Apple’s [AAPL] share price has been flat so far this year, with gains of just 3.1% in the year to date (through 29 June). After a rapid surge in January, Apple’s share price fell to earth on 8 March when it closed at $116.36, 12.1% down for the year and 19.8% below its previous peak of $145.09, which it hit during intraday trading on 25 January.
In early April, Apple’s share price recovered to the $130 mark, but tailed off again with a slump to $122.77 on 12 May. There has been a steady rally in Apple’s share price since then, which has seen its price increase to close 29 June at $136.33.
This puts Apple’s share price 51.7% above its level in the year-ago period. However, the company is now facing the latest in a string of antitrust probes that are affecting many big tech stocks, and a negative outcome could have a serious impact on Apple’s share price.
Upsetting the Apple cartel
Germany’s Federal Cartel Office has opened an investigation into Apple’s “digital ecosystem,” and the extent to which this has been used to establish market dominance for the firm.

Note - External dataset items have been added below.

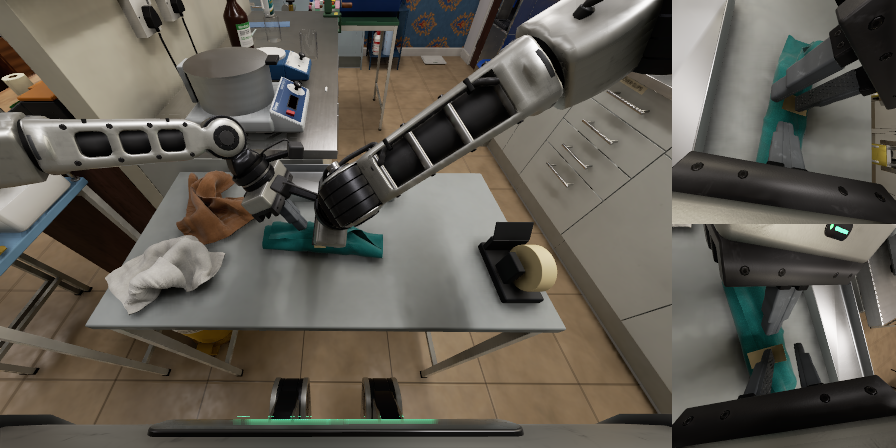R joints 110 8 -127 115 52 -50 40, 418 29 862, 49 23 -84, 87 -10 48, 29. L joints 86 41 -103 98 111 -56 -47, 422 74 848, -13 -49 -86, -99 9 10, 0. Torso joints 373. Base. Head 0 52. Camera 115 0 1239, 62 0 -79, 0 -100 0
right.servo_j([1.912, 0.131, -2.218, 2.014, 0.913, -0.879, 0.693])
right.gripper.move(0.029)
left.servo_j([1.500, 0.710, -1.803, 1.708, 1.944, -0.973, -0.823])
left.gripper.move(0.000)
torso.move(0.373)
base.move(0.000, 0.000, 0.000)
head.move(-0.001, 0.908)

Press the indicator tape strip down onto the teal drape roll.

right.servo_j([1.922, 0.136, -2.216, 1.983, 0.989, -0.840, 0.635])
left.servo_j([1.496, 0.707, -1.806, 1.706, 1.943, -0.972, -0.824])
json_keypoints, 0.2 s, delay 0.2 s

The App Store will reportedly be a primary focus for the regulator, given the degree of influence, it gives Apple over the actions of third parties. Complaints from app developers have centred on the requirement that developers use Apple’s own in-app purchase system, purchases through which generate a 30% commission for Apple. There are also complaints relating to iOS 14.5’s restrictions on user tracking as well as against Apple’s own apps being pre-installed on its products.

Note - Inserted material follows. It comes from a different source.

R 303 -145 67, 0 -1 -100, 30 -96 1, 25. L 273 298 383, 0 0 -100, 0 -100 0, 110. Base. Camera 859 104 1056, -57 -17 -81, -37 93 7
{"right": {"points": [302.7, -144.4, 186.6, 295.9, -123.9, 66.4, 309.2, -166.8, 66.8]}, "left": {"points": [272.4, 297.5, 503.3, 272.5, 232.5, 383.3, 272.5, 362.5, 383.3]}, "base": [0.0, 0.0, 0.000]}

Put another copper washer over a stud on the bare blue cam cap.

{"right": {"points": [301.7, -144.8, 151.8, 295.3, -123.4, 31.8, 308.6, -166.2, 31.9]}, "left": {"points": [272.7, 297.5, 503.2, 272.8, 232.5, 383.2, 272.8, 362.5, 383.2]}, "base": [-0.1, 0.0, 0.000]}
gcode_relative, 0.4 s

Andreas Mundt, head of the Federal Cartel Office, said in statement that “an ecosystem which extends across various markets” could indicate that a company is of “paramount significance across markets”, according to the Financial Times.
“Beside assessing the company’s position in these areas, we will, among other aspects, examine its extensive integration across several market levels, the magnitude of its technological and financial resources, and its access to data.”

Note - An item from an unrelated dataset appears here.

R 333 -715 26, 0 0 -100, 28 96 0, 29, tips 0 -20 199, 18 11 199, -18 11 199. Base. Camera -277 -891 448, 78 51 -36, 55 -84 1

“Beside assessing the company’s position in these areas, we will, among other aspects, examine its extensive integration across several market levels, the magnitude of its technological and financial resources, and its access to data” - Andreas Mundt, head of the Federal Cartel Office
The investigation follows probes by the regulator into big tech giants Facebook [FB], Google [GOOGL] and Amazon [AMZN] over recent months. This in turn is playing out against a backdrop of massively increased scrutiny of big tech firms on both sides of the Atlantic, with analysts such as Laura Petrone of GlobalData expecting more on the horizon.
“The EC’s [European Commission] proposed Digital Markets Act aims to constrain platforms so that they don’t become monopolies,” Petrone told Variety. “This is increasingly viewed as a desirable solution by antitrust regulators worldwide, and more recently the US House of Representatives has introduced five different bills seeking to tame the power of the world’s largest technology companies.”
The US’s stance on the big tech clampdown was emphasised by president Joe Biden’s promotion of antitrust legal scholar and staunch big tech critic Lina Khan to head the Federal Trade Commission. Her appointment on 15 June saw Apple’s share price slip 0.6%.
A May clash between Apple and Epic Games in California covered similar ground to the German probe, with the final verdict awaiting the announcement.
“This is increasingly viewed as a desirable solution by antitrust regulators worldwide, and more recently the US House of Representatives has introduced five different bills seeking to tame the power of the world’s largest technology companies” - Laura Petrone of GlobalData
Apple defended itself by saying its iOS app economy supports more than 250,000 jobs in Germany, with its App Store giving developers the scope to “share their passion and creativity with users around the world,” adding that the company looked forward to an “open dialogue” with antitrust authorities.
According to TheNew York Times, Tim Cook (pictured above), Apple’s CEO, delivered a “warning” about how “rushed” antitrust bills could disrupt its iPhone business.
Investors don’t appear to be fazed, however. Apple’s share price increased 1.4% on 21 June when the investigation was announced.
The investigations haven’t had a noticeable impact on the tech industry’s performance as a whole either. The Invesco QQQ Trust [QQQ], which tracks the tech-heavy Nasdaq index, gained 13.4% in the year-to-date (through 29 June), with gains of 12.2% in the month and a half since 12 May alone. Apple is the fund’s largest holding at 10.85% as of 29 June, so any lag on Apple’s share price would impact the fund’s performance.
With the App Store’s rise to dominance symbolising a generation that spends unprecedented amounts of time on their phones, it is appropriate that Apple is also held by the Global X Millennial Consumer ETF [MILN]. Apple’s share price is a smaller factor in this fund, however, it being the tenth-largest holding at 3.06% of net assets as of 29 June. The Global X Millennial Consumer ETF has outperformed the Invesco QQQ Trust in the year to date, gaining 16.1%.